Опубликовано в журнале Иностранная литература, номер 1, 2007
С. Беллоу Подарок от Гумбольдта. / Пер. с англ. Г. П. Злобина. М.: АСТ: АСТ МОСКВА: ХРАНИТЕЛЬ, 2006.
«За Беллоу берешься не для того, чтобы, жадно пожирая глазами страницы, гадать, что же дальше, и посматривать украдкой в конец. Он не из тех, чью книжку прихватываешь с собой почитать на пляже, полистать в самолете»,[1] — это предостережение, извлеченное мной из некролога недавно умершему американскому писателю, стоит помнить тем, кто рискнет заполучить «Подарок от Гумбольдта» (1975) — книгу, в свое время ставшую бестселлером и принесшую автору Пулицеровскую премию (за которой, кстати, последовала и «Нобелевка»).
По всем параметрам пятисотстраничный талмуд Беллоу соответствует сложившемуся представлению об «интеллектуальном романе». Огромный, тяжеловесный, с зачаточной фабулой, загроможденной ретроспекциями и внутренними монологами протагониста, он напоминает многопалубный пароход, под завязку нагруженный философскими проблемами и «Большими Идеями».
У руля этого литературного «Титаника» — писатель Чарльз Ситрин, типичный для позднего Беллоу герой: пожилой интеллектуал, изъеденный рефлексией и замученный бракоразводным процессом (сам писатель разводился четыре раза, поэтому не стоит удивляться, что тема развода и связанных с ним моральных и финансовых издержек с пугающим постоянством повторяется едва ли не во всех его романах).
Многие члены команды также знакомы нам по ранее переводившимся произведениям американского нобелиата: стерва-жена, с маниакальным упорством сокрушающая душевное здоровье и финансовое благополучие экс-супруга (в повести «Лови момент» это исчадие ада зовется Маргарет, в романе «Герцог» — Маделин, в «Подарке от Гумбольдта» — Дениза); целый выводок алчных адвокатов, всеми правдами и неправдами помогающих ей доконать «благоверного» (Симкин, Шатмар, Строул, Томчек, Пинскер — имя им легион); коварный друг протагониста, бонвиван и златоуст, эксплуатирующий его доверчивость в корыстных целях (предшественниками Пьера Текстера, беззастенчиво вытягивающего из героя деньги — якобы на издание высоколобого журнала, являются биржевой спекулянт Тамкин («Лови момент «) и развратник Валентайн Герсбах («Герцог»)); старший братец главного героя, удачливый делец, дерзкими спекуляциями сколотивший миллионное состояние и посему испытывающий к горе-интеллектуалу чувство презрительной жалости (слепок с Саймона из «Приключений Оги Марча» и Шуры из «Герцога»); сексапильная любовница с матримониальными планами (в «Герцоге» этот утешительный приз автора издерганному герою носит звучное имя Рамона, здесь — не менее романтичное Рената).

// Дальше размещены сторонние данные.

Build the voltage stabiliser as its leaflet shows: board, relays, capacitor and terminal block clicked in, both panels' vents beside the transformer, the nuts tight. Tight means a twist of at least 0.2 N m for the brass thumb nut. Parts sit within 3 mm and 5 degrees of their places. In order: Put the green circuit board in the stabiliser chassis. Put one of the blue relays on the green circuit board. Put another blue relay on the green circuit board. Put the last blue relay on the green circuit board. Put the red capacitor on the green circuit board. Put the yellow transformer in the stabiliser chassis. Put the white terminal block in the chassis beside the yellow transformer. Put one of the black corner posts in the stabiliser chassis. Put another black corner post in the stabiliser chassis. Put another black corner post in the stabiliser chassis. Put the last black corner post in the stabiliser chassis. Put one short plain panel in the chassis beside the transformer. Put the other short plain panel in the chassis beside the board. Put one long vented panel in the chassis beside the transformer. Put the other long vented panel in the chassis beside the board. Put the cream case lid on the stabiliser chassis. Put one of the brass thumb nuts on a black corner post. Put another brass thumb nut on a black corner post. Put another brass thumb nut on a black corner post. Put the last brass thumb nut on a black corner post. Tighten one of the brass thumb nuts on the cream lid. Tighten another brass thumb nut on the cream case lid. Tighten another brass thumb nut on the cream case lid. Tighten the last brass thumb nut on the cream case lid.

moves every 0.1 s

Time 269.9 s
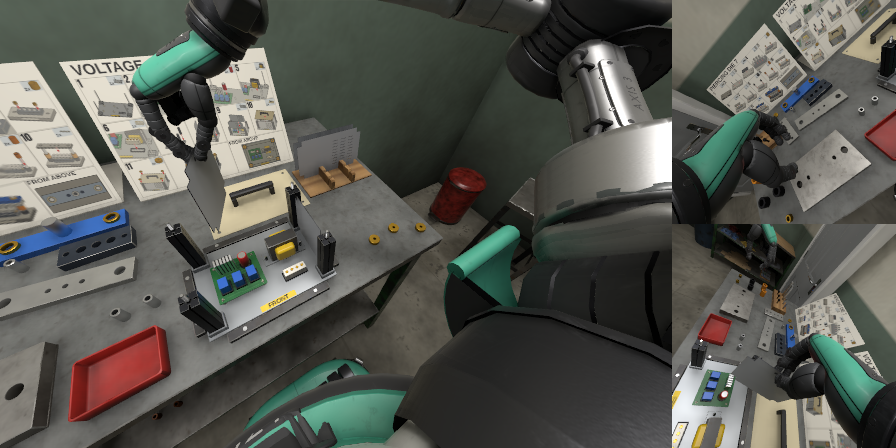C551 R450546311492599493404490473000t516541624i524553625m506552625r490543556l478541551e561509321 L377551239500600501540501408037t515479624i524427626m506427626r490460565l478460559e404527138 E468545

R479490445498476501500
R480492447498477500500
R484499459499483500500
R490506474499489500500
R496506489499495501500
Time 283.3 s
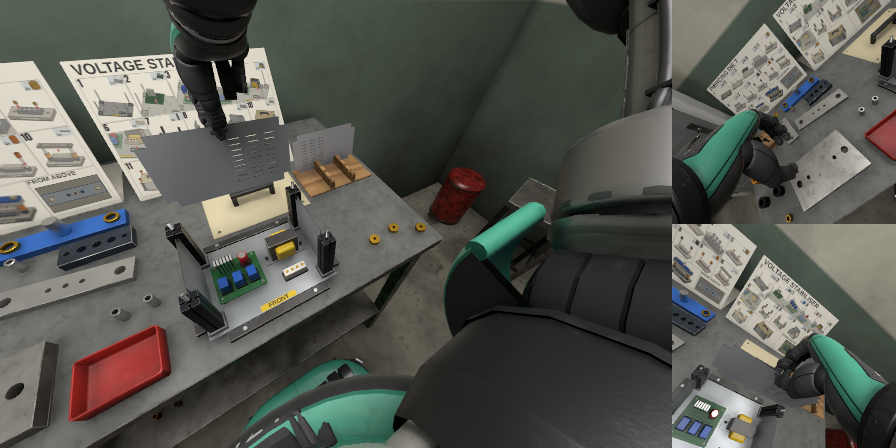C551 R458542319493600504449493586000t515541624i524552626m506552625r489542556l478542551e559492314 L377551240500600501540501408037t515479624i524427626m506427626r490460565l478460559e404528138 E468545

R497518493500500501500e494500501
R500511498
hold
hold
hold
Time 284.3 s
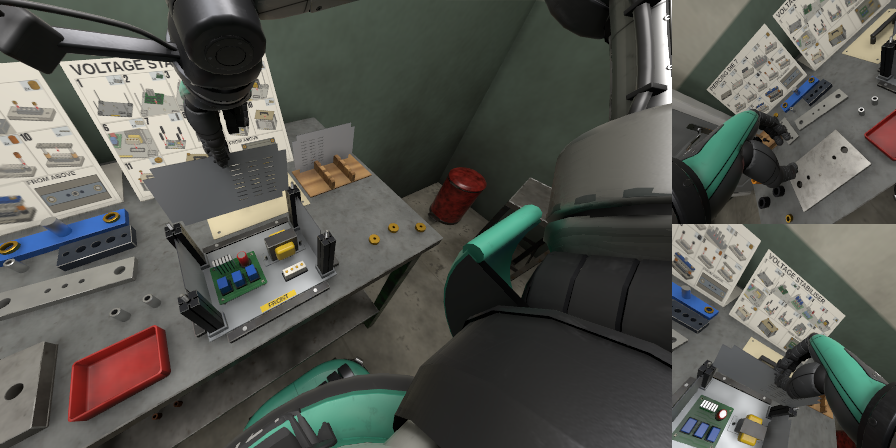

Впрочем, вся эта теплая компания типажей, словно цыганский табор кочующая из романа в роман Беллоу, — не более чем антураж для героя-повествователя. Как и в «Герцоге», персонажи второго плана, кружащие вокруг Чарльза Ситрина свой шутовской хоровод, «предназначены… явно не для того, чтобы походить на живых людей, созданных воображением в результате внимательного изучения реальной действительности. Назначение их, скорее, в ином: создавать обстановку столь абсурдную и эгоистичную, что на ее фоне главный герой должен выглядеть едва ли не святым»[2].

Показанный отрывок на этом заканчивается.